Fantastic thank you @milesmacklin for taking time to respond me!, ok about batching yest it solves a problem.
Still something about gradient flow is not clear to me.

Now in order to check weather I understand it correctly first I will add context I am creating some model that is processing neighborhood on 3d MRI image.
layer1: given neighborhood and multiple matrices that represent parameters of a model it will return decision to mark neighborhood
implicit gpu sync
layer2: deterministic layer - on the basis of the decision output from layer one adjust labels

layer1 and layer2 woud be invoked in loop, gradients of layer one should be calculated in respect to layer two outpu - I divide logic into two layers only to allow gpu sync

loss function outputting float

Now parameters for each voxel=thread are the same and jointly trained (there may be millions of voxels)

Basically all logic would be hidden inside the kernels .

Now when I get the gradients from tape I would like to optimize the parameters in respect to loss function - that will take the output of the last layer and output the float.
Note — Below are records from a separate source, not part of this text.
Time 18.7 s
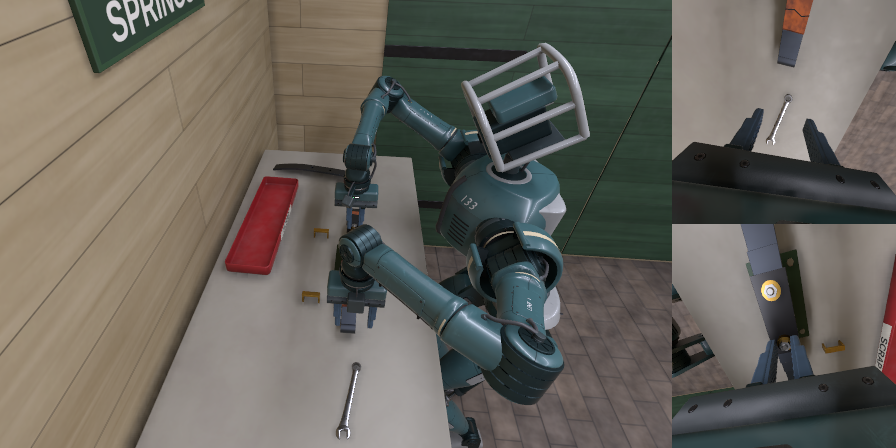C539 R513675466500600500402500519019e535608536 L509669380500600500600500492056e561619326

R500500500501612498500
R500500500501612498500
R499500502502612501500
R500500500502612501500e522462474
Now this model is quite typical, still I do not understand exactly how gradient flows for example:

  1. when I will call the tape backwards in this case when all threads had different data and output but share the same parameters I will get some average gradient that I can use to gradient descent my parameters?
  2. I did not seen any reduction utilities in library and I need them in the loss function , and I want to avoid large scale atomic operation to preserve performance - so I planned to convert the wp array constituting output of last layer into pytorch array and the use operations like filter sum etc - would it brake back propagation flow?

Thank You !

Hi Jakub,

When you call tape backward it will replay the kernels in reverse order, and yes, it will accumulate gradients onto the model parameters for each launch. This is the same as all backpropagation libraries. The main thing to make sure of is that you don’t overwrite previous results with new ones during the tape capture, i.e.: each layer should output to a new array of output values, before passing to the next layer.
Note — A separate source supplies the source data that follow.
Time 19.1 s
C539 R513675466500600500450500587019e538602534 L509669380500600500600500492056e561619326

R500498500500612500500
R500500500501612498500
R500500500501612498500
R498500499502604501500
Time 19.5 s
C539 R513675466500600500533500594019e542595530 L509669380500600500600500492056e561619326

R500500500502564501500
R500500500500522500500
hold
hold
For your second question, yes we typically rely on atomic operations for reductions, which are quite performant for reasonable values (may 10^5 threads). You can definitely use other libraries to perform the parallel reduction if you like. It requires ‘stictching’ the gradients together, take a look at example_sim_fk_grad_torch.py for an example of how to interop gradients between frameworks.

Cheers,
Miles

1 Like

Thanks @milesmacklin ! about keeping the outputs not overwritten in this usecase is hard to achieve - can one instead wrap the layer in a class and store gradients as a class variable and then use gradients values in backpropagation?
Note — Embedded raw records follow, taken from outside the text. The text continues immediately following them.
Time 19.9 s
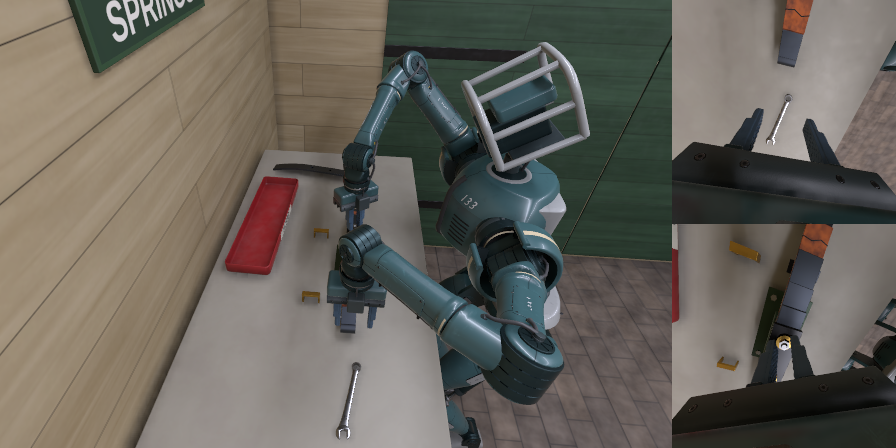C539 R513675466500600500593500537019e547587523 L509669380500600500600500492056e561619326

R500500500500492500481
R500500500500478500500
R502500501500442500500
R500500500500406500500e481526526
  1. calculate gradients during forward pass
  2. store gradients as class variable
  3. overwrite outputs
  4. use stored gradients in back propagation

reconsidering I suppose it is impossible as gradients are relative
However I have the case that I invoke kernel multiple times, and both input and outputs are boolean’s
Hence I could compress the data using bit operations

encode voxel from iteration 1 in bit 1 of int32 from iteration two as second bit … and in backpropagation
I could recreate those, so no information is lost

Is it possible to achieve @milesmacklin ?